Wenn man in einem fremden Land in die Schule gesteckt wird, ohne die Sprache zu können, gibt es zwei Möglichkeiten klarzukommen, bis man die Sprache kann:
a) Man hat einen großen Bruder.
b) Man ist so lustig, dass die Leute vergessen, dass man keinen hat.
Notgedrungen beschloss ich, lustig zu werden.
In der ersten großen Pause, in der neuen Schule, warfen meine Klassenkameraden mich in den Schnee. Als mir kalt wurde, stand ich auf, worauf die mich wieder in den Schnee warfen. Ein blödes Spiel, doch die Jungs hatten einen Heidenspaß. Also warf ich mich in der nächsten Pause selbst in den Schnee. Die Jungs lachten. Es war schön, endlich neue Freunde zu haben. Aber die Freundschaft hielt nur so lange ich im Schnee lag.
Ich war nicht der einzige sprachlose Ausländer in meiner Klasse. Es gab noch eine Griechin mit großen dunklen Haaren und langen schwarzen Augen. Sie hieß Antonia. Antonia wurde herumgeführt, ihr wurde alles erklärt, und als ein Typ aus der Parallelklasse sie mal an den Haaren zog, fielen die Jungs aus meiner Klasse mit Gebrüll über das Schwein her.
Ich dagegen kam morgens ins Klassenzimmer, und dieselben Jungs, die eben noch Antonias Haare verteidigt hatten, redeten in ihrer seltsamen Sprache auf mich ein und warfen mich in den Schnee. Ich hatte ja beschlossen, lustig zu werden, also lachte ich sie an - und bekam was auf die Fresse.
Als ich abends im Bett lag, dachte ich lange darüber nach, weshalb deutsche Jungs lange Haare verteidigen. Ich beschloss, dass ich in Zukunft nicht nur lustig werden wollte, nein, ich wollte auch lange Haare haben, hatte aber keine Ahnung, wie ich das bis zum nächsten Tag hinkriegen sollte.
Am nächsten Morgen traf ich Antonia auf dem Weg zur Schule. Ich hatte mir eine Mütze aufgesetzt, um meine langen Haare zu verbergen. Antonia lachte, und als wir an der Schule ankamen, waren wir Kumpels. Als wir ins Klassenzimmer rein wollten, nahmen die Jungs mir die Mütze weg, sahen, dass ich immer noch kurze Haare hatte, und wollten mich wieder verprügeln. Antonia ging dazwischen und plötzlich ließ man mich in Ruhe. Langsam kam ich dahinter: Man musste nicht selbst lange Haare haben, es reichte, wenn man jemanden kannte.
Von da an hielt ich mich immer in Antonias Nähe auf. Ich brachte sie zum Lachen und sie brachte mir Deutschländisch bei. Der erste Satz, den ich lernte, war: »Mach die Tür zu, es zieht!«
Als ich den Satz im Klassenzimmer ausprobierte, lachten alle, irgendwas daran schien lustig zu sein, ich wusste nicht was. War mir auch egal - Hauptsache, es funktionierte: Die Jungs lachten und vergaßen dabei, dass ich keine langen Haare hatte, was ich voll fett fand. Fett war damals das Wort für extrem, doch es gab auch Probleme.

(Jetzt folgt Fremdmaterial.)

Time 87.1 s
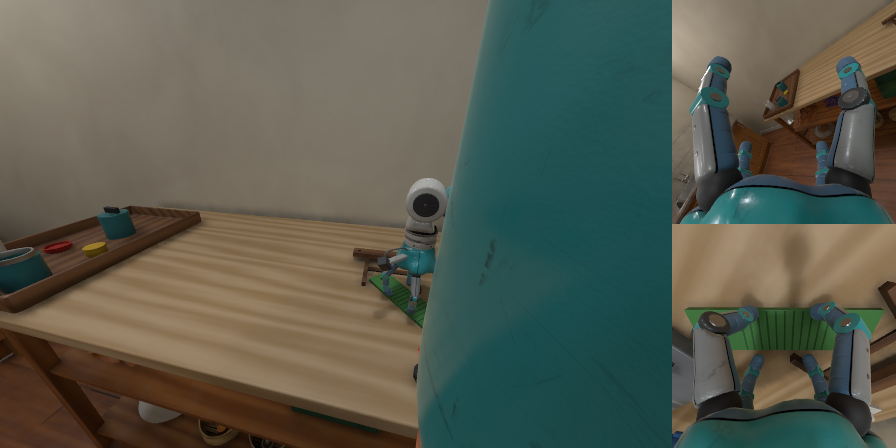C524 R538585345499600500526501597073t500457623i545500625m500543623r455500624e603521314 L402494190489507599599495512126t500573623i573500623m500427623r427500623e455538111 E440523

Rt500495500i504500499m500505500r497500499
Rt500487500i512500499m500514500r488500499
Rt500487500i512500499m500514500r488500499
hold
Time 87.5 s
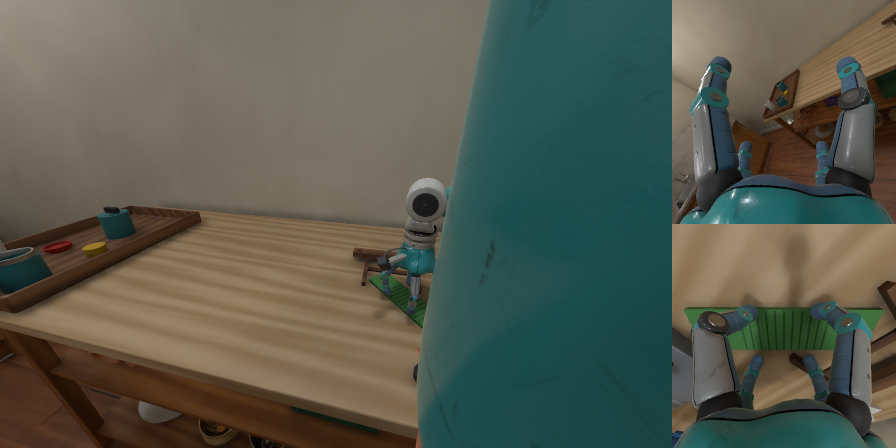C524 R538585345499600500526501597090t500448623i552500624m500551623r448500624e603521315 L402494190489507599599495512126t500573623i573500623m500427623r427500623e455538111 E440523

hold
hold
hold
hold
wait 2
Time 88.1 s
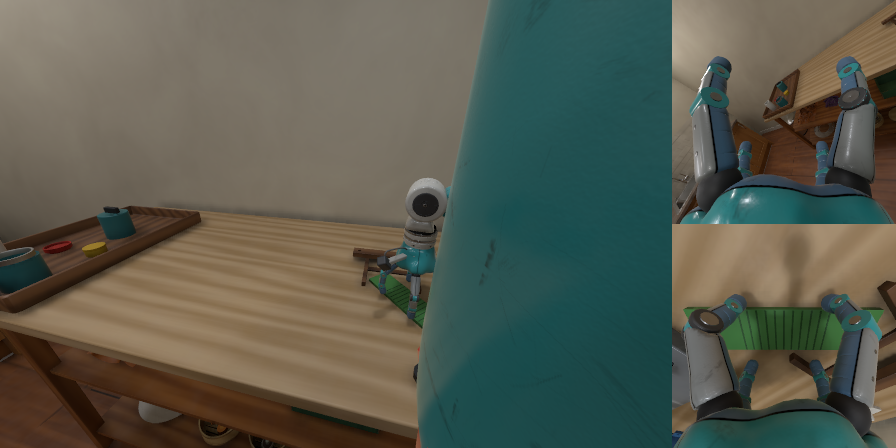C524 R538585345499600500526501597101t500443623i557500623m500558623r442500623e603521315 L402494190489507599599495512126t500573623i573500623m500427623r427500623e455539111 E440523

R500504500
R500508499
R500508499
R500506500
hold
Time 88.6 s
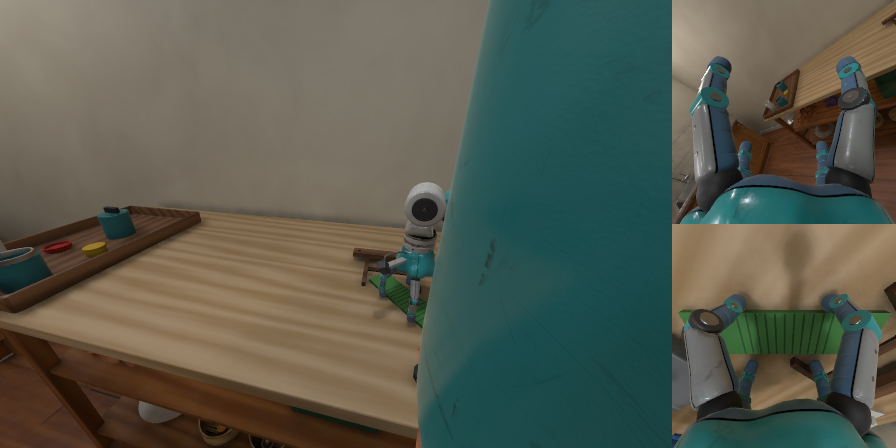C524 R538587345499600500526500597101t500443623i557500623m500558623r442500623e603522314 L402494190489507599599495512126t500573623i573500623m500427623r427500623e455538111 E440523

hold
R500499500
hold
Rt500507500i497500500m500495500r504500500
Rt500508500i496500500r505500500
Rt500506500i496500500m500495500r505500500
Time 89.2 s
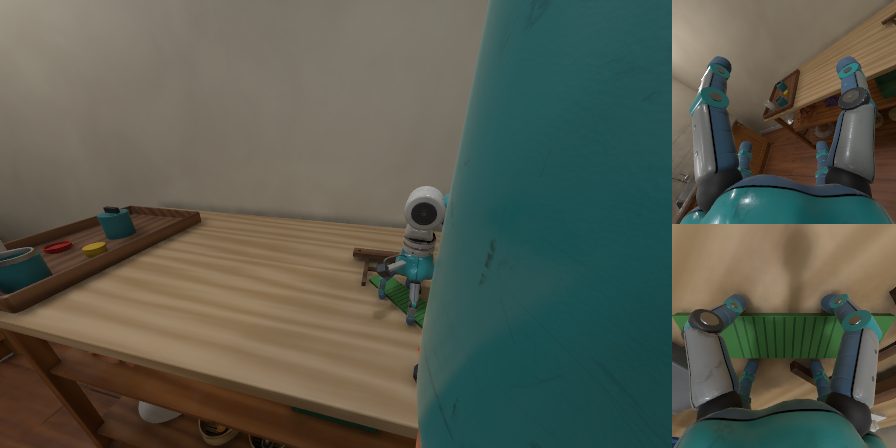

Alle Jungs mochten Antonia, daher ging sie in den Pausen oft zum Kiosk, wo man ihr Flippereis schenkte. Wenn ich dann alleine auf dem Schulhof stand und die Jungs zu mir rüberschauten, brüllte ich schnell: »Mach die Tür zu, es zieht!« Die Jungs lachten jedes Mal, aber ich war mir nicht ganz sicher, ob es immer so bleiben würde. Ich musste irgendwie an Flippereis kommen, um Antonia enger an mich zu binden.
Am nächsten Tag setzte ich mich auf dem Schulhof in einen Pappkarton und verlangte Geld für einen Witz. Ich konnte nur einen einzigen auf Deutschländisch, aber bis sich das herumgesprochen hatte, konnte ich ein Flippereis für Antonia kaufen und mir ein Top-20-Textheft aus der Hitparade.
In der nächsten Pause setzte ich mich mit dem Textheft in den Pappkarton und verlangte Geld für die neuesten Hits der Rubettes und der Bay City Rollers.
In jeder Pause saß ich im Karton und sang. Sogar die Lehrer steckten Geld rein. Ich wurde reich, deckte Antonia mit Flippereis ein und lernte langsam Deutschländisch. Die Jungs ließen mich in Ruhe, aber zur Sicherheit beschloss ich, meine Haare wachsen zu lassen.